Se aíslan los hechos de su propia secuencia, ritmo, velocidad y contexto, de modo que aparenten significar algo por sí mismos, lo que no es sino una adulteración flagrante de la realidad con la que se altera, con visos de legitimidad, el resultado.

Así pitó Soto Grado

Y el resultado es la muerte de la emoción. La emoción, asesinada, se lleva con ella el significado profundo de un deporte antiguo que, despojado de la pasión y el sentimiento asociado a lo inmediato, se queda en nada. O peor: en un mero entertainment. Un nuevo fútbol del que este Mundial norteamericano se está constituyendo el paradigma. No en vano había de ser en los Estados Unidos de América donde la sustitución tuviera lugar.

La distorsión tecnológica es decisiva por sí misma. Los goles, ahora, ya no se pueden celebrar hasta cinco o diez minutos después, con suerte. Y eso, que es el colmo del anticlímax, ya está siendo rentabilizado por la publicidad, a tenor del último spot de Coca-Cola. El capitalismo, que lo aprovecha todo, amortiza tan bien las fantasías como los vicios y las debilidades: no podía ser sino en USA donde el fútbol se convirtiera en un baloncesto de facto, con cuatro tiempos separados por «pausas de hidratación» ignominiosas que sólo sirven para endilgar más anuncios a los telespectadores.

Los aficionados, que por supuesto ni pinchamos ni cortamos, aceptamos lo que nos echen. ¡Nos echaron un Mundial en invierno que paralizó todas las competiciones, para mayor gloria de unas petromonarquías teocráticas!

Los americanos nunca entendieron el fútbol porque no les gusta. El soccer les aburre. Van a las gradas a comer y a beber, como pasa con el baloncesto o el béisbol. Han programado otra SuperBowl para el descanso de la final, nada menos, con lo que la concentración y el tono mental y físico de los futbolistas se va a tomar por culo. ¿Y qué, se preguntarán ellos? Vamos a ver a una decrépita Madonna dando saltos en una tarima y a Infantino bien contento. La mentalidad useña nunca comprenderá la naturaleza bélica y religiosa de algo que para ellos sólo es un deporte, y soporífero.

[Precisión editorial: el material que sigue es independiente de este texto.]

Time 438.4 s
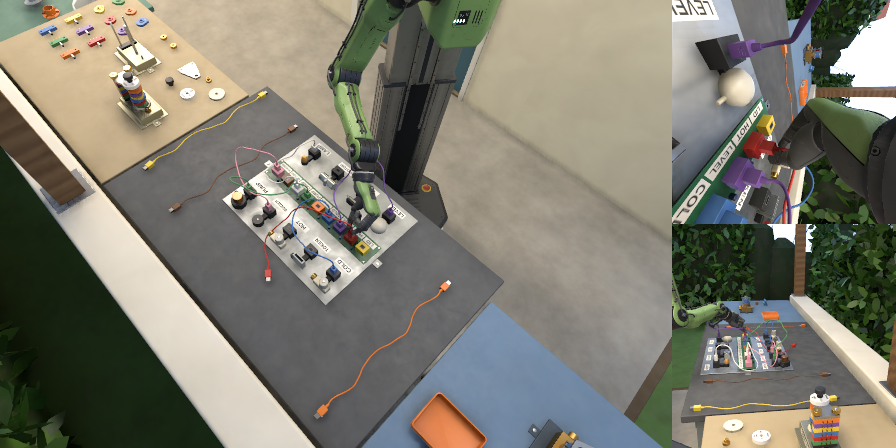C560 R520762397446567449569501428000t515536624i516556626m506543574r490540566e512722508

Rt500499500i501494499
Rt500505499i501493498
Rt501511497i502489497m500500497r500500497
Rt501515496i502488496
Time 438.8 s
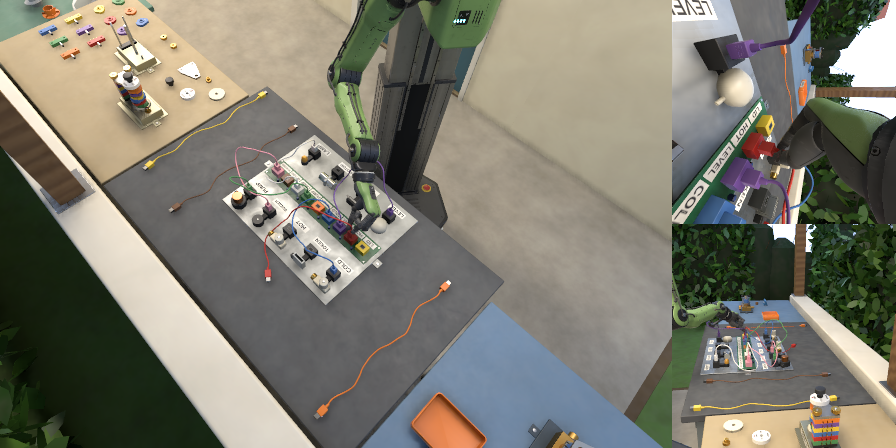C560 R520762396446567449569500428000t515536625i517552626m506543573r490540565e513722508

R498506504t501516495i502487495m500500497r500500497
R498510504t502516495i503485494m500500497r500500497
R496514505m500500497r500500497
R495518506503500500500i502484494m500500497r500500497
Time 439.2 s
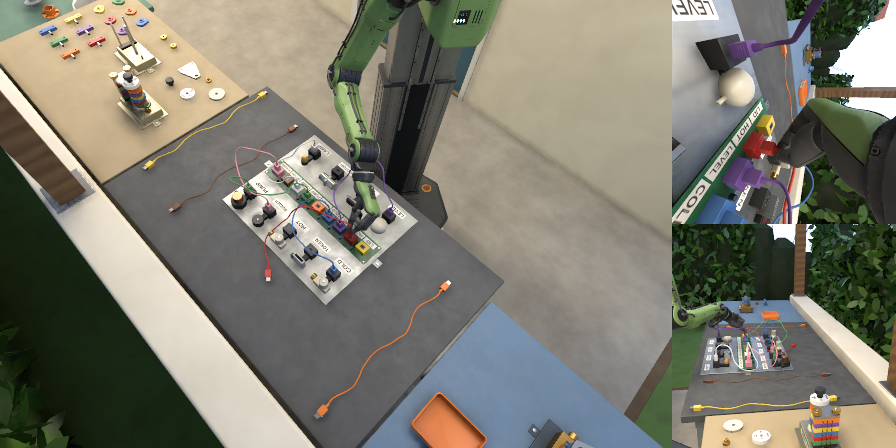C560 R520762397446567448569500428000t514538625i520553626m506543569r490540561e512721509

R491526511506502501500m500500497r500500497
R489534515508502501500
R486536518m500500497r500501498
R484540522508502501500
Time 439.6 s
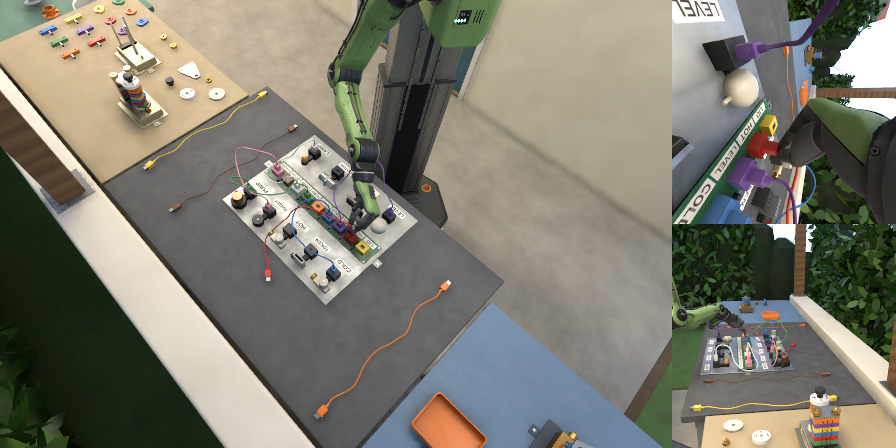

no podía ser sino en USA donde el fútbol se convirtiera en un baloncesto de facto, con cuatro tiempos separados por «pausas de hidratación» ignominiosas que sólo sirven para endilgar más anuncios a los telespectadores

Estas pausas de hidratación, hermoso eufemismo que alude en realidad a la hidratación bancaria de la FIFA y los sponsors oficiales, conviene no olvidarlo, surgieron en la pandemia con la excusa de que la liga se retomaba en pleno julio. Entonces también empezaron a permitirse muchos más cambios de aquellos míticos tres con los que crecimos. De modo que ahora no hay sustituciones sino ventanas y los equipos, si hay prórroga, pueden acabar prácticamente con un once distinto del que alinearon al principio del partido.

De la última pandemia, como bien profetizó Houellebecq, no salimos mejores sino peores, mucho peores en todo.

Este nuevo tiempo no merece un Luka Modric. Las masas ya tienen a su disposición otros muchos opios

Es como si al fútbol que conocimos le hubieran dado la vuelta como a un calcetín. También influye el final de una generación única, inolvidable: Modric, Cristiano, Messi, titanes del gran canto del cisne. Las selecciones históricas, las que más copas del mundo tienen, Brasil, Italia y Alemania, llevan décadas de ridículo en ridículo. No es casualidad, el fútbol, como todo, ha virado, ha cambiado de rumbo, quizá lo haya perdido. El talento brasileño ya no crece en las calles de las favelas y, de hecho, parece que ni siquiera existe: sólo Vinicius permanece como el vestigio de lo que un día se entendió por la fantasía de los niños en las playas de Río, y los italianos llevan tres lustros seguidos de depresión, con su liga bajo mínimos y las canteras llenas de extranjeros mediocres.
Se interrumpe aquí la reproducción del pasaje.